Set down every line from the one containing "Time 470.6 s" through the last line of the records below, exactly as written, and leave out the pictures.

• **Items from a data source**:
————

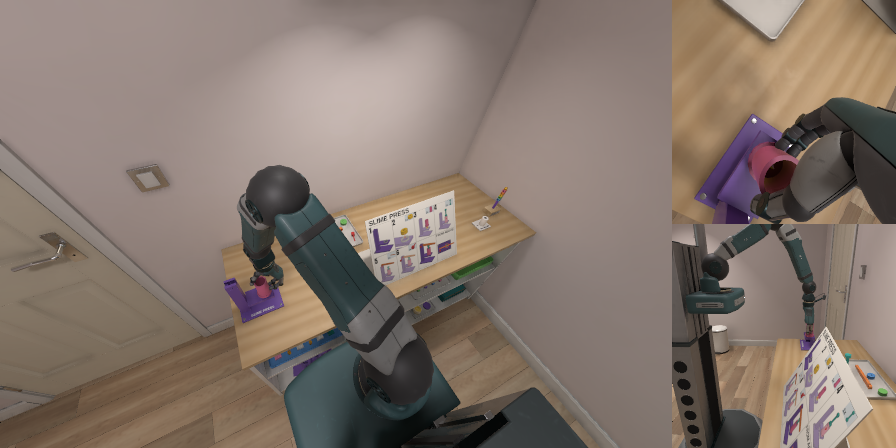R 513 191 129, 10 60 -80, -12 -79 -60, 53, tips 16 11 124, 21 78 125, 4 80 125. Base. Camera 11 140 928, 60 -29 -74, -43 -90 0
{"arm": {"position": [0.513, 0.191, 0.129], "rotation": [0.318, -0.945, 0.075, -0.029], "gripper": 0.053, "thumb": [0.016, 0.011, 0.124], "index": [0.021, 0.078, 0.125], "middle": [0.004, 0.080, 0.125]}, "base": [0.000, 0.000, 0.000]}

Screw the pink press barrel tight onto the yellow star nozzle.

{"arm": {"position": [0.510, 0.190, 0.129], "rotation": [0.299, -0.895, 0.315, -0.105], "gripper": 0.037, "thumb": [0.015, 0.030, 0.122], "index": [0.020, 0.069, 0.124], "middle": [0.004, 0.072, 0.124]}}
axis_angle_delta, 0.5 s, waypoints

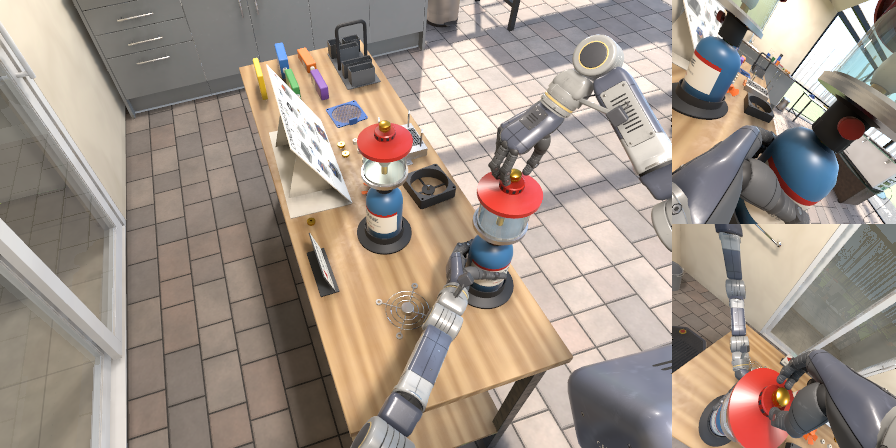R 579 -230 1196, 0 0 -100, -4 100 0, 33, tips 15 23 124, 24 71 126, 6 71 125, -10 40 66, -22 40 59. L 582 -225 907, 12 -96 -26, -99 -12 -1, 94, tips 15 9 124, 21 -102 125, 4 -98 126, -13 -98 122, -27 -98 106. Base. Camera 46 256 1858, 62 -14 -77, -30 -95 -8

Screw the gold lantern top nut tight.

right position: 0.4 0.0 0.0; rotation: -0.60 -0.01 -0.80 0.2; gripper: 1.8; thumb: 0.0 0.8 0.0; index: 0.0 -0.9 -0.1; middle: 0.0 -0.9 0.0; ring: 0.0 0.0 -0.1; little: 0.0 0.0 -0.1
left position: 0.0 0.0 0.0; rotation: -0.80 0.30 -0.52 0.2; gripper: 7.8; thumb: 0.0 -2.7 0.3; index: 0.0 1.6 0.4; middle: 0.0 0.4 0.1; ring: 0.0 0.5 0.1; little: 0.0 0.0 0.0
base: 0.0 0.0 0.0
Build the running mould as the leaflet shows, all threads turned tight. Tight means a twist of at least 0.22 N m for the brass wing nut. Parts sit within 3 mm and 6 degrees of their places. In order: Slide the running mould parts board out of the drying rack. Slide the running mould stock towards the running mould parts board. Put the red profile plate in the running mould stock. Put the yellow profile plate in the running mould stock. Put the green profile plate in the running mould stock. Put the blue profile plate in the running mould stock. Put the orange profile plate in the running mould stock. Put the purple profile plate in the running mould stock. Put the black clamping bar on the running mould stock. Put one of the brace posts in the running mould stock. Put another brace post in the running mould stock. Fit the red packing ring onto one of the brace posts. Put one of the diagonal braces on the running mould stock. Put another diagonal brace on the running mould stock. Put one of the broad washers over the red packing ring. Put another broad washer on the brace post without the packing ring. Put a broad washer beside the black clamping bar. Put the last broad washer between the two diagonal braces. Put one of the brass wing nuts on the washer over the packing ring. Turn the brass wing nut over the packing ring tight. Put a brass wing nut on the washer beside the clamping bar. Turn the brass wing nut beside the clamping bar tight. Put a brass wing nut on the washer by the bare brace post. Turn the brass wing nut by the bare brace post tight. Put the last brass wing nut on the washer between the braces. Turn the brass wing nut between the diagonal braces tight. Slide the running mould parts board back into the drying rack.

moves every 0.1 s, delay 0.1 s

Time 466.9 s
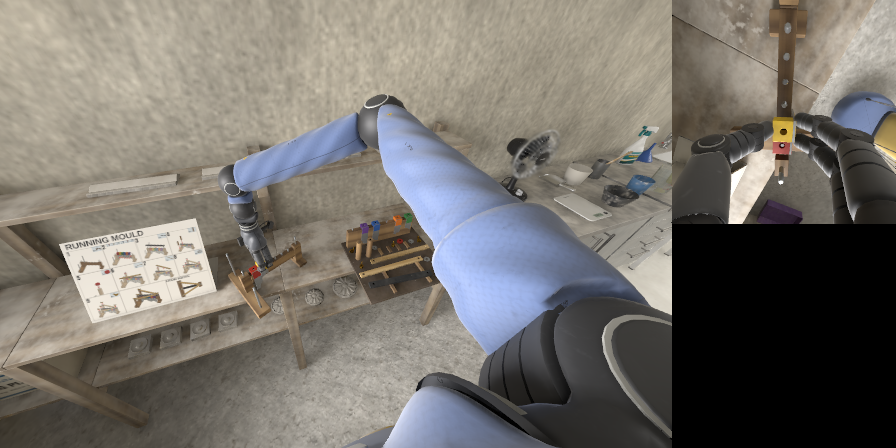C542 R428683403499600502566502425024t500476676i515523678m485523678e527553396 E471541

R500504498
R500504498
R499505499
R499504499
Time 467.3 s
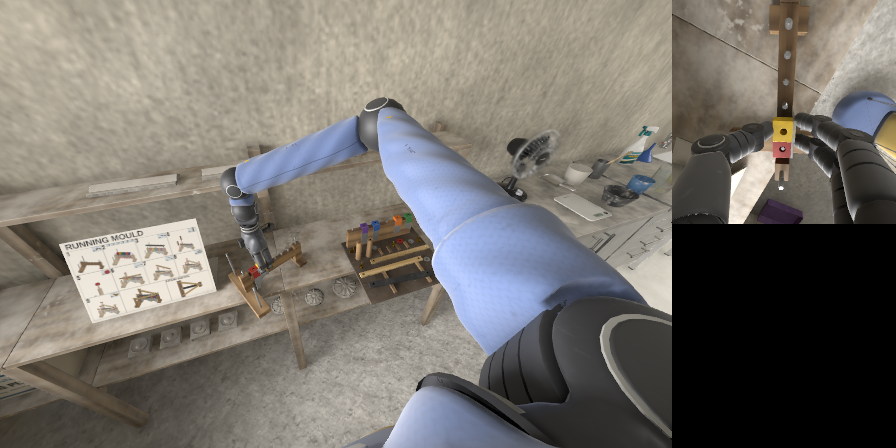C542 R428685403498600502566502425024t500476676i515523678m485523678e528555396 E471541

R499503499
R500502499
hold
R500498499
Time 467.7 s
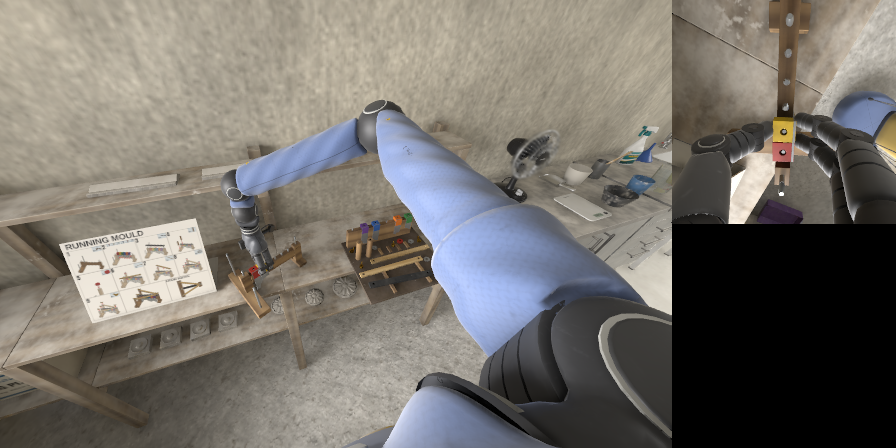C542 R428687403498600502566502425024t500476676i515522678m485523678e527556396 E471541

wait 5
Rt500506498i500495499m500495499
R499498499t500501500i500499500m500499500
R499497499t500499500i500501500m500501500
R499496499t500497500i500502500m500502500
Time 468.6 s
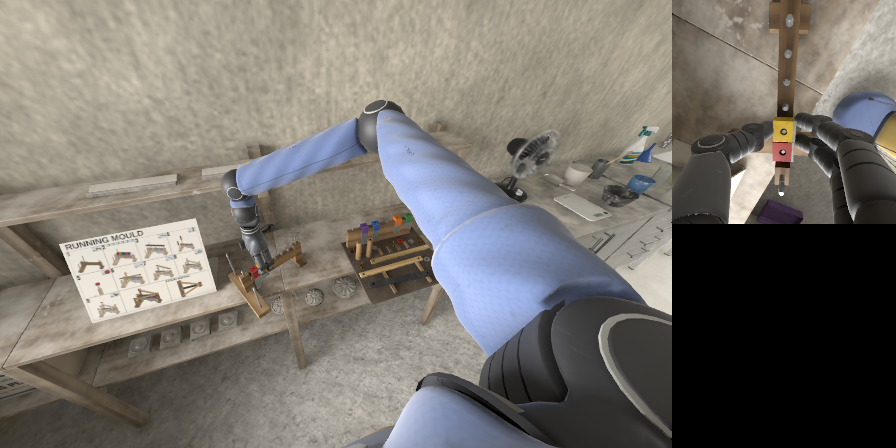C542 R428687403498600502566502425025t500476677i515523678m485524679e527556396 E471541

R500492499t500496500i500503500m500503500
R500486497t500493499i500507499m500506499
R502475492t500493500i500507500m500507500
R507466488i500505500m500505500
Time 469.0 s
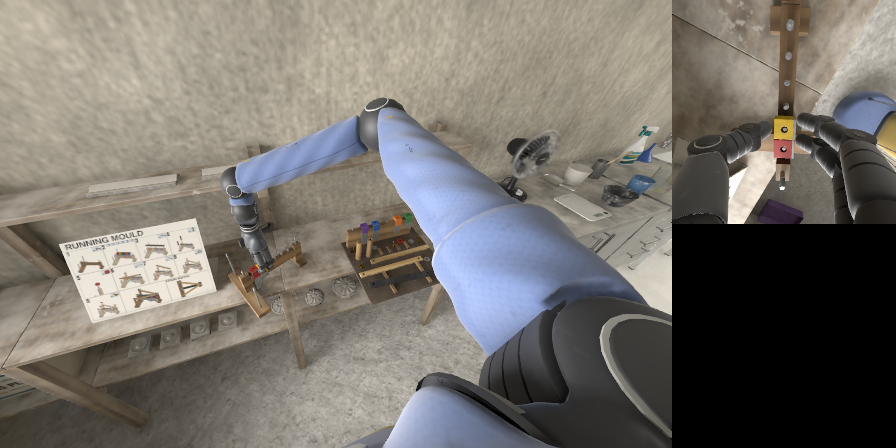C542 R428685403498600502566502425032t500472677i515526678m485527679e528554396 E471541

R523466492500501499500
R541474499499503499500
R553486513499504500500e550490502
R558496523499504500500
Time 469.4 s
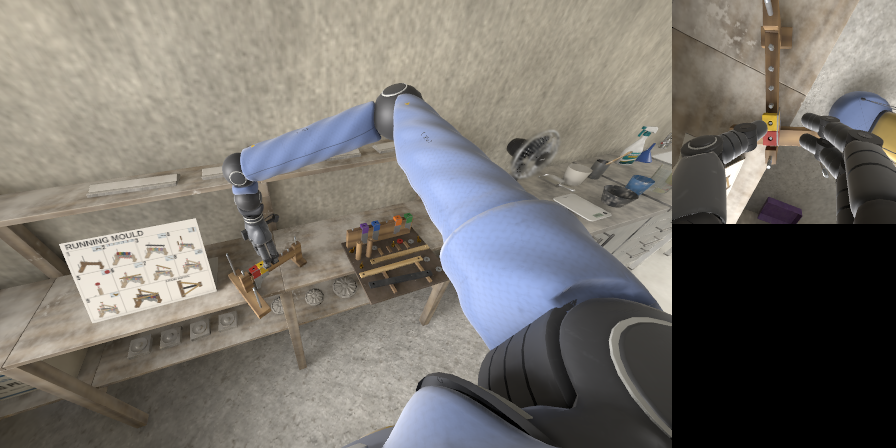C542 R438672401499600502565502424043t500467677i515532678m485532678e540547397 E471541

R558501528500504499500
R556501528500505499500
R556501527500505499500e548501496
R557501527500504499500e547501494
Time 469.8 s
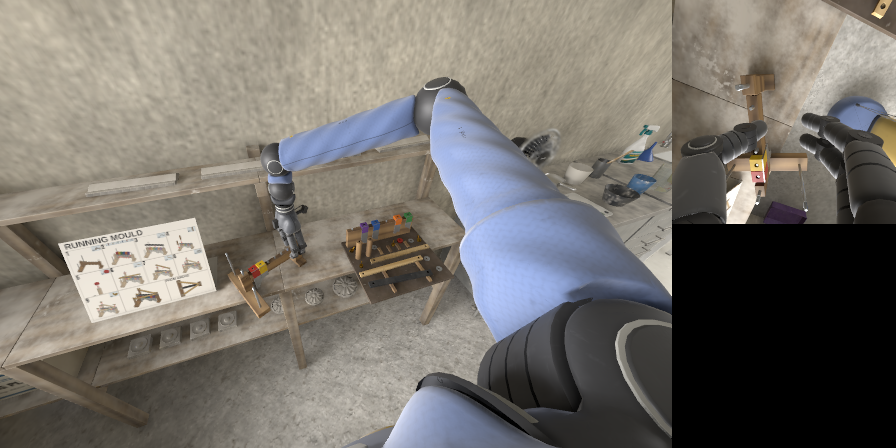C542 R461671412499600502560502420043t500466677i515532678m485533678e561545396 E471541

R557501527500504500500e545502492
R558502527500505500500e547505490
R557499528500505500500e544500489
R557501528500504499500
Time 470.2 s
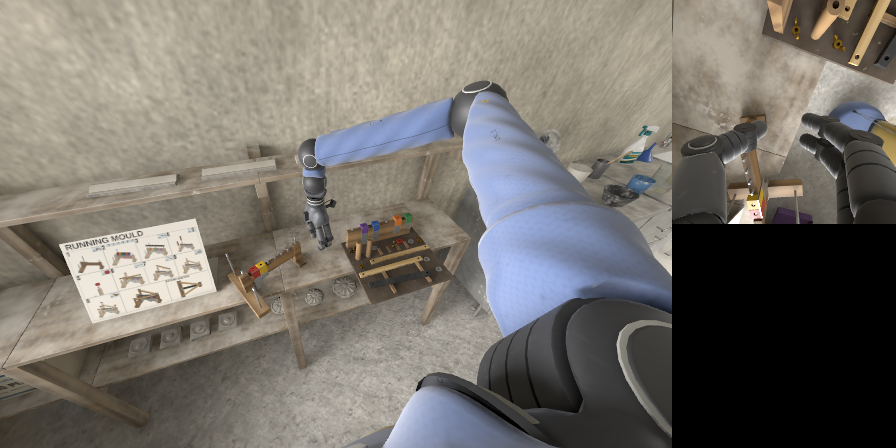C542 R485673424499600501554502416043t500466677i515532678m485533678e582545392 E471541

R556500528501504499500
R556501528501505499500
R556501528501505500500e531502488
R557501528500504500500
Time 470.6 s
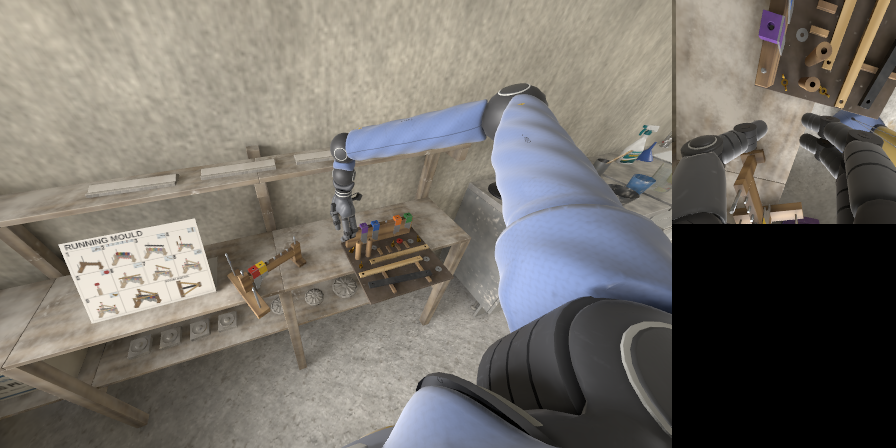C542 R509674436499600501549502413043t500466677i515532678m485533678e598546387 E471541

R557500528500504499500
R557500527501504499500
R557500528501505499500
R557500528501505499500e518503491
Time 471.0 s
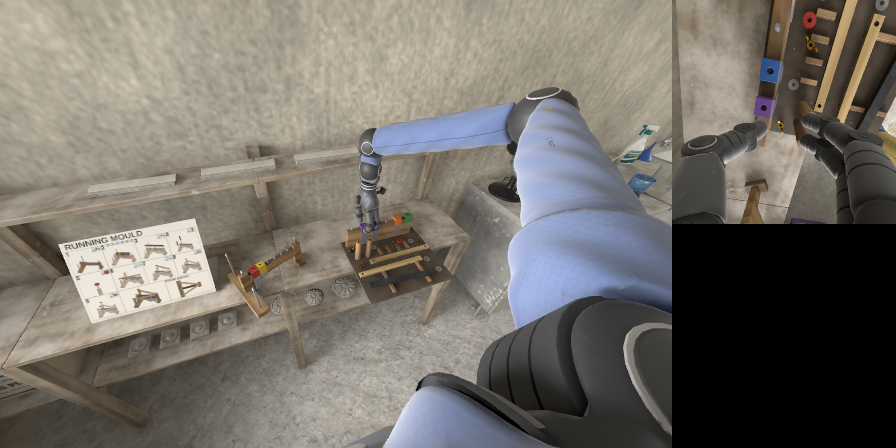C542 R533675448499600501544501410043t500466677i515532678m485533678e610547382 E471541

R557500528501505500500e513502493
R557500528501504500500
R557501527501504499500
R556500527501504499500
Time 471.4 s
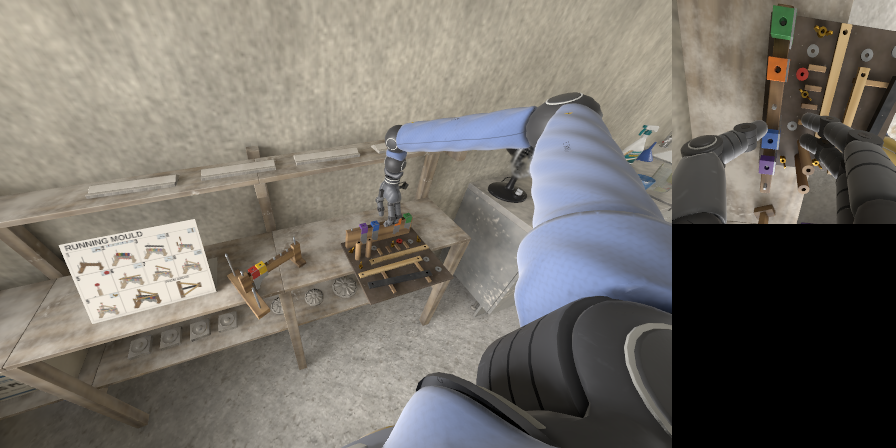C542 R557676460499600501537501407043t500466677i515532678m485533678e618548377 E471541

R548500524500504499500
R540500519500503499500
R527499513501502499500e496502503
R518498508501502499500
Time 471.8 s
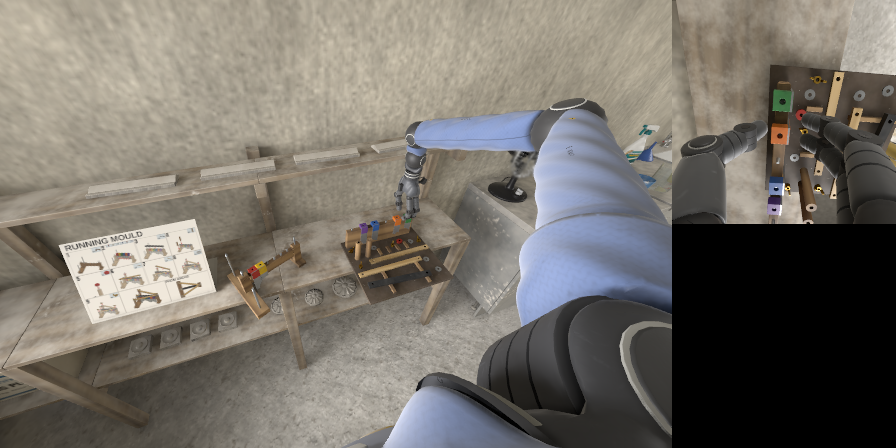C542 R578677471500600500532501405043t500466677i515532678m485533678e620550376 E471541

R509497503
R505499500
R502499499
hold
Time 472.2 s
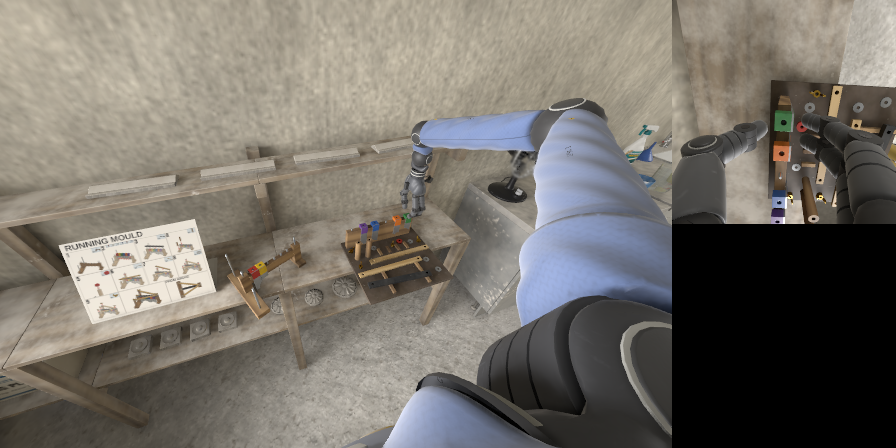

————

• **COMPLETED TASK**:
Time 470.6 s
C542 R509674436499600501549502413043t500466677i515532678m485533678e598546387 E471541

R557500528500504499500
R557500527501504499500
R557500528501505499500
R557500528501505499500e518503491
Time 471.0 s
C542 R533675448499600501544501410043t500466677i515532678m485533678e610547382 E471541

R557500528501505500500e513502493
R557500528501504500500
R557501527501504499500
R556500527501504499500
Time 471.4 s
C542 R557676460499600501537501407043t500466677i515532678m485533678e618548377 E471541

R548500524500504499500
R540500519500503499500
R527499513501502499500e496502503
R518498508501502499500
Time 471.8 s
C542 R578677471500600500532501405043t500466677i515532678m485533678e620550376 E471541

R509497503
R505499500
R502499499
hold
Time 472.2 s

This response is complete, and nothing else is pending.